Manufactured Runs: Batted Balls

Let’s talk about batted balls.

I’m sure we’re all familiar with the category labels that we use to describe batted balls—ground balls, line drives, fly balls, and popups. Precise definitions vary, but David Cortesi gives a succinct set of criteria:

A ground ball is a batted ball that touches the ground short of the outfield grass. The line drive, the fly ball and the popup are all balls that are hit into the air and are caught before they hit the ground, or if they aren’t caught, fall to earth in the outfield.

As I have discussed previously, there is evidence for park biases in the way batted balls are assigned these category labels. The question becomes—what do we do about it? It turns out that sabermetricians have a handy tool to use in handling these issues—park factors. But how best to apply this tool to the problem at hand?

Prior Art

There have been efforts to park adjust batted ball rates in the past, of course, and it would be remiss of me not to acknowledge them.

• Brian Cartwright wrote one of the first articles that I think really brought the question of line drive scoring to light. He discusses his line-drive park factors briefly—he later clarifies that he looked at line drives per air balls.
   
• David Gassko presented batted ball park factors as well—again, looking at rates of batted-ball types per all batted balls.

There may be others, but I can’t locate them—if you know of any, please drop me a line or leave a comment. 

So, what do we know about batted balls, and how can we use that in the construction of park factors?

Hold Steady

The key thing to keep in mind is that when we say that a park causes more ground balls—either in fact or in the perception of the scorer—there has to be less of something else created. The total number of events is fixed. And when looking at rates of batted ball types, there are certain constraints as to what the can be less of—a higher grounder per batted-ball rate doesn’t directly affect the number of strikeouts or walks. (And if we’re talking about a scorer bias effect, rather than an atmospheric effect on the type of batted balls, there isn’t even an indirect effect.)

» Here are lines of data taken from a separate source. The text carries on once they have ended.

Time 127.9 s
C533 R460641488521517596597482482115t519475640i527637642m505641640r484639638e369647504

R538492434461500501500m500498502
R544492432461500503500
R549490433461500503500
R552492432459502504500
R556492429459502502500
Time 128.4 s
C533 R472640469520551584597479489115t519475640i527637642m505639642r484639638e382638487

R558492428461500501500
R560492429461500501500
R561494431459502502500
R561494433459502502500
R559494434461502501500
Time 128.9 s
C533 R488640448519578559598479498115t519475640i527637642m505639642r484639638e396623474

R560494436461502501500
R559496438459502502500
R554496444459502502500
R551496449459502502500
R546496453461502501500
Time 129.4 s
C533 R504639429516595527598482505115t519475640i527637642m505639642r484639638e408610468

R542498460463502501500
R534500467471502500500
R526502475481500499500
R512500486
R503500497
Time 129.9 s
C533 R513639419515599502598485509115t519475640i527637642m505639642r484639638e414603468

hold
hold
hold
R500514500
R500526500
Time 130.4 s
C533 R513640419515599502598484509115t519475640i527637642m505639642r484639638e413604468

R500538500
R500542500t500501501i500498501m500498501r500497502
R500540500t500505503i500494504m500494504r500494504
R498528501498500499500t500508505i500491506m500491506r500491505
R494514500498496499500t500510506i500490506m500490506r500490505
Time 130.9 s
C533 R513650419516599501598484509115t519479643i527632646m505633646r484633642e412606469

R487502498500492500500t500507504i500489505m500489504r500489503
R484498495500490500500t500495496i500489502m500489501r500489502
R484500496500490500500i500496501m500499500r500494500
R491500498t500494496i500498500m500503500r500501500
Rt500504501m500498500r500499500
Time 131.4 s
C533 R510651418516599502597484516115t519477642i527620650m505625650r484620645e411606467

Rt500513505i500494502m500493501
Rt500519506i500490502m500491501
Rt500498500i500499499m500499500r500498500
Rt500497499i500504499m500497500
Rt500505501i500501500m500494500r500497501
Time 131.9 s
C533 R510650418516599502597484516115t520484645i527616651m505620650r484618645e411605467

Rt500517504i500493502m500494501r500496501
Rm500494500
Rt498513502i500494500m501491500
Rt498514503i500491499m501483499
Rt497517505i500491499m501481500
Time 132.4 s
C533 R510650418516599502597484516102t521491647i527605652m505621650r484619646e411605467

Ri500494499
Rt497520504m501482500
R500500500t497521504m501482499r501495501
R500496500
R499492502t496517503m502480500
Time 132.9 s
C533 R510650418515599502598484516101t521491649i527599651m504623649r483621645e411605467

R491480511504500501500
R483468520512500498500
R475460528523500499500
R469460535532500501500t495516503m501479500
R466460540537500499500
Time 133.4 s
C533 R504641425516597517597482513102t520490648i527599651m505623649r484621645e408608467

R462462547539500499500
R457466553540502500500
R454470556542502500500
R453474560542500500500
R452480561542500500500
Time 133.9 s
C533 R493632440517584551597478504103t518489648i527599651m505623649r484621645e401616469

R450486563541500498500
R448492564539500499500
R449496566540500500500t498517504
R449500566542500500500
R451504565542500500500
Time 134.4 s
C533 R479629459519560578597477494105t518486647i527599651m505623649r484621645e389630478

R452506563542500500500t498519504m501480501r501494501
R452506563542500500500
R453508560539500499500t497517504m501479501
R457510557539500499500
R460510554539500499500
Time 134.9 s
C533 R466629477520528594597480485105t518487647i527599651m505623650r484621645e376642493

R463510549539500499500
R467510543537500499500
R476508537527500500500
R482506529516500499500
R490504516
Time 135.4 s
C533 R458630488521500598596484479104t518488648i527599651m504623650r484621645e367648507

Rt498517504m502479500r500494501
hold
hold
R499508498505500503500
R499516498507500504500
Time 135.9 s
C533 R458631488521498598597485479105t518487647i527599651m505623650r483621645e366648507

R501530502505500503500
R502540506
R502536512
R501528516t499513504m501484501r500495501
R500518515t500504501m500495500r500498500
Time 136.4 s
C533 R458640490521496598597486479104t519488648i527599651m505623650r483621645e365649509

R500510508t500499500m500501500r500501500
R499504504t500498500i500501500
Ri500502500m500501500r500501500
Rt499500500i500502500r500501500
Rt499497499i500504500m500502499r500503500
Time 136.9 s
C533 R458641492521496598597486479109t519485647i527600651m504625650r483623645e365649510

So if we see a park effect creating more ground balls, those ground balls have to be coming at the expense of other batted balls. The epiphany that I had is that most of this “theft” has to be coming from the most adjacent batted ball type.

Think about it—for any particular batted ball that is “borderline,” there are two categories it can be placed in. And the park effects have to act primarily upon these borderline batted balls, don’t they? It doesn’t matter if it’s scorer bias caused by parallax or an actual change of the trajectory of the batted ball due to atmospheric effects.

The Method

Here’s how I did the park adjustments—all numbers for illustrative purposes. First, I calculated the ground-ball rate (per batted ball) for a team and its opponents, both home and away, each year from 2003-09. (This includes the batting and pitching side for each team.) Each of those rates were then regressed to the mean, to try and cut out the effect of random variance.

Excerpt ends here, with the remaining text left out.